We investigated the molecular mechanisms of sodium vanadate (vanadate)-induced nitric oxide (NO) production. Exposure of bovine lung microvascular cells (BLMVEC) to vanadate increased the release of biologically active NO in endothelium/smooth muscle cocultures, as measured by the accumulation of its surrogate marker, cGMP. This release was sensitive to NO synthase (NOS) inhibition and was greater than that observed with ionomycin. Although calcium chelators (BAPTA, EGTA) inhibited basal and ionomycin-induced NO production, they failed to inhibit vanadate-induced NO release. Moreover, in the absence of calcium/calmodulin, cell lysates from vanadate-treated cells exhibited greater NOS activity compared with control cells. Vanadate activates the phosphoinositide3-kinase (P13-K)/Akt pathway, which is known to increase endothelial NOS (eNOS) activity by direct phosphorylation of Ser-1179. Treatment of BLMVEC with vanadate resulted in phosphorylation of both Akt and endothelial NOS. In addition, wortmannin, a P13-K inhibitor, blocked both the vanadate-induced phosphorylation of eNOS and the increase in cGMP accumulation.
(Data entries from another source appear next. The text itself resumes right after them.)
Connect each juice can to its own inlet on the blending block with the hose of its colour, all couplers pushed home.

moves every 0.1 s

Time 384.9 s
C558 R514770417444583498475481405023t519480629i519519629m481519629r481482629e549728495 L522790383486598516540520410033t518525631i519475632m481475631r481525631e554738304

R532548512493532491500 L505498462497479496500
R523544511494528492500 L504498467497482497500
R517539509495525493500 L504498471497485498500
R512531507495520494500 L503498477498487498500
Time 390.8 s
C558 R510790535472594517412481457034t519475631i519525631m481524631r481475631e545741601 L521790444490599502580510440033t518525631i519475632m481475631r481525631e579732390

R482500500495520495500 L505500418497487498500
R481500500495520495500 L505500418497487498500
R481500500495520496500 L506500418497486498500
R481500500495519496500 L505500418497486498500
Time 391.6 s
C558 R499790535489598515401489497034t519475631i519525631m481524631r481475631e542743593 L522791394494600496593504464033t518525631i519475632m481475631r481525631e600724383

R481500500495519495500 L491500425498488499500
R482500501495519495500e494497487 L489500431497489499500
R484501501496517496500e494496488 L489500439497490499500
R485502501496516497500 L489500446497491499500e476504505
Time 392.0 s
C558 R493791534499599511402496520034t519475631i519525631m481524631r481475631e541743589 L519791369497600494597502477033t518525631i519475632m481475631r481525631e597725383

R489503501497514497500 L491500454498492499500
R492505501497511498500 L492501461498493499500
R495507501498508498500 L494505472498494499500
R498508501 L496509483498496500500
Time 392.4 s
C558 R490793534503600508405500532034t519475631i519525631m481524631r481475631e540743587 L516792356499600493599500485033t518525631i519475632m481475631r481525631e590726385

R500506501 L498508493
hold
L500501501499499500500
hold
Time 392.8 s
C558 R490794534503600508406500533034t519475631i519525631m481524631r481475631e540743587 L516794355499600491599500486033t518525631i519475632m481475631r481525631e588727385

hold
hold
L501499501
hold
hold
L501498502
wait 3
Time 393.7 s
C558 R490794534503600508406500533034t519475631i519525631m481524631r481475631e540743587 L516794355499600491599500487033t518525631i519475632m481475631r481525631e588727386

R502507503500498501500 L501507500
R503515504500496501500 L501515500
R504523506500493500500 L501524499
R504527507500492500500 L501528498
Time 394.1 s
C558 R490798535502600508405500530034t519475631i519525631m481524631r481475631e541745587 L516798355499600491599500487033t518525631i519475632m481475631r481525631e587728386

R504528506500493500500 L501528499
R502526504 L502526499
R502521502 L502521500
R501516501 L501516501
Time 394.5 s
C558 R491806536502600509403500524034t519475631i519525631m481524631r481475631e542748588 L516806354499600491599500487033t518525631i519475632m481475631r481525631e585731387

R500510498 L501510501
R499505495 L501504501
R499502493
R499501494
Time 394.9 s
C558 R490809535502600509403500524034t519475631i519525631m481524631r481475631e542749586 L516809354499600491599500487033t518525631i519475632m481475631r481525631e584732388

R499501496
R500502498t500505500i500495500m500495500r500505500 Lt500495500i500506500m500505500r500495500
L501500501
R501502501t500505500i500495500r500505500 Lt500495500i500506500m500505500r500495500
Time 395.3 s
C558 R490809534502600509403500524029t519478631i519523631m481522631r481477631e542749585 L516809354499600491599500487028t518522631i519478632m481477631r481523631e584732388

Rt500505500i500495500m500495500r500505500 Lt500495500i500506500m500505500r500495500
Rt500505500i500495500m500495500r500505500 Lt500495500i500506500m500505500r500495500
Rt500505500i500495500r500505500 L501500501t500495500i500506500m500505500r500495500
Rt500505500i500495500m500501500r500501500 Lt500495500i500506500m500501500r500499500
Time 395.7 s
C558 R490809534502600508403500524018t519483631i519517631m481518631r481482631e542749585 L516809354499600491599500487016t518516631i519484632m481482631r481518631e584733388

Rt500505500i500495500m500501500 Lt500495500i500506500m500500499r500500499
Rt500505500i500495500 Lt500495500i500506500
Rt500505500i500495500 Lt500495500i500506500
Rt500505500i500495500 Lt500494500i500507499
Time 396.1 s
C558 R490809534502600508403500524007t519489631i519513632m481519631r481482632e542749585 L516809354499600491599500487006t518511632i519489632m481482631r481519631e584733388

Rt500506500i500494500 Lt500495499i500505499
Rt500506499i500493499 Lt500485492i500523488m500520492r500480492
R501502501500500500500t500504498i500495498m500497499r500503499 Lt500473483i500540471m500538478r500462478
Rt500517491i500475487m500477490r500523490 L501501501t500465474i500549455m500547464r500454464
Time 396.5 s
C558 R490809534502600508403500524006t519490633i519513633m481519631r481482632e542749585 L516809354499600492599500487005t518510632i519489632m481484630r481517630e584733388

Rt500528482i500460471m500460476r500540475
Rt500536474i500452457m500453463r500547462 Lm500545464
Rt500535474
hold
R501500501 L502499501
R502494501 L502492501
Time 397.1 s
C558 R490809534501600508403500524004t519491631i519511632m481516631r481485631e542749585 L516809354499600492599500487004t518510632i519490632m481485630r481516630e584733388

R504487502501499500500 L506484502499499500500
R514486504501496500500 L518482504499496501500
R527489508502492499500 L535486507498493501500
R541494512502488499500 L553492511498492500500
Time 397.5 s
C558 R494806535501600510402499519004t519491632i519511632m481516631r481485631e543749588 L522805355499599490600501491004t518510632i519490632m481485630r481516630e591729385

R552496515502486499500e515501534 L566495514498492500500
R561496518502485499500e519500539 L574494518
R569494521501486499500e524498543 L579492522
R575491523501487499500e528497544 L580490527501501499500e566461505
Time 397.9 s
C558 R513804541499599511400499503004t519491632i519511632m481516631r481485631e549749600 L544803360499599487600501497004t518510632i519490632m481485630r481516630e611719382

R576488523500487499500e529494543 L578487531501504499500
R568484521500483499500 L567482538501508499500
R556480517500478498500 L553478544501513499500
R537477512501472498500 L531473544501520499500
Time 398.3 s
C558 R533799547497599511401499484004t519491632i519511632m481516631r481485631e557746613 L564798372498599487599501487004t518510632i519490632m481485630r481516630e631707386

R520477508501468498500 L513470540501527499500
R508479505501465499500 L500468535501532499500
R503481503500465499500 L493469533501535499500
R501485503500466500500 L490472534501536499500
Similarly, adenovirus-mediated gene transfer of an activation deficient form of Akt (AA-Akt) blocked the release of NO brought about by vanadate. To further investigate the mechanism of action of vanadate, eNOS was immunoprecipitated and its association with proteins that alter eNOS activity was tested. Immunoblots demonstrated that the eNOS-caveolin interaction remained unaffected by vanadate, whereas vanadate promoted recruitment of the 90-kDa heat shock protein (hsp90) to eNOS. We conclude that vanadate causes NO release via a mechanism that involves Akt-induced eNOS phosphorylation and increased binding of the activator protein hsp90 to eNOS.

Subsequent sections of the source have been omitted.